George dan Kathy Lutz dikelilingi dengan berbagai media yang mengulas kasus mereka
Setelah memutuskan bahwa ada yang tidak beres dengan rumah mereka, yang tidak dapat dijelaskan secara rasional, George dan Kathy Lutz melaksanakan suatu pemberkatan dengan cara mereka sendiri pada 8 Januari 1976. George memegang sebuah salib yang terbuat dari perak selagi kedua-duanya membacakan Doa Para Raja, dan dari ruang tamu mereka, menurut dugaan banyak oang terdengar suara paduan suara yang meminta agar mereka berhenti: “Will you stop!”.
Di pertengahan Januari 1976, dan setelah usaha pemberkatan yang dilakukan oleh George dan Kathy, mereka mengalami kejadian yang kemudian menjadi malam terakhir mereka berada di rumah itu. Keluarga Lutz menilai bahwa segala kejadian yang terjadi sebagai sesuatu yang sangat menakutkan, “too frightening”.

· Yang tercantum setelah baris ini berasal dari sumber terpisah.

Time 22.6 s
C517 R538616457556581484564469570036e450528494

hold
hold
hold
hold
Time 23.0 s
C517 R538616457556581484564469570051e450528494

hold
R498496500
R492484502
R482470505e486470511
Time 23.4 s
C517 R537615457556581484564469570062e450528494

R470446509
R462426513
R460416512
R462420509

Setelah berkonsultasi dengan Bapa Mancuso, mereka memutuskan untuk mengambil beberapa barang kepunyaan mereka dan memutuskan untuk tinggal di rumah ibu Kathy di dekat Deer Park, New York. Pada 14 Januari 1976, George dan Kathy Lutz bersama ketiga anaknya dan anjing mereka Harry, meninggalkan rumah dan meninggalkan banyak barang dibelakang rumah tersebut. Hari berikutnya, seorang tukang ditugaskan untuk memindahkan barang-barang untuk dikirim ke keluarga Lutz. Ia melaporkan ada fenomena yang tidak normal didalam rumah itu.

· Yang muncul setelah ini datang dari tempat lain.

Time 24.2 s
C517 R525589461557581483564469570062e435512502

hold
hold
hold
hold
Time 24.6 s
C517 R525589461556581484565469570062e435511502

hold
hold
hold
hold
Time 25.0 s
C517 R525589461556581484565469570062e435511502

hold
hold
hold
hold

Buku ini ditulis setelah Tam Mossman, seorang editor di penerbit Prentice Hall yang mengenalkan George dan Kathy Lutz kepada Jay Anson. Mereka tidak bekerja secara langsung dengan Anson, namun disampaikan melalui rekaman tape yang berdurasi sekitar 45 jam, yang kemudian menjadi dasar bagi penulisan buku ini. Diperkirakan penjualan buku ini mencapai sepuluh juta kopi dari beberapa edisi. Anson dikatakan mengambil dasar judul bukunya “The Amityville Horror” dari “The Dunwich Horror” karangan H.P. Lovecraft yang diterbitkan pada tahun 1929.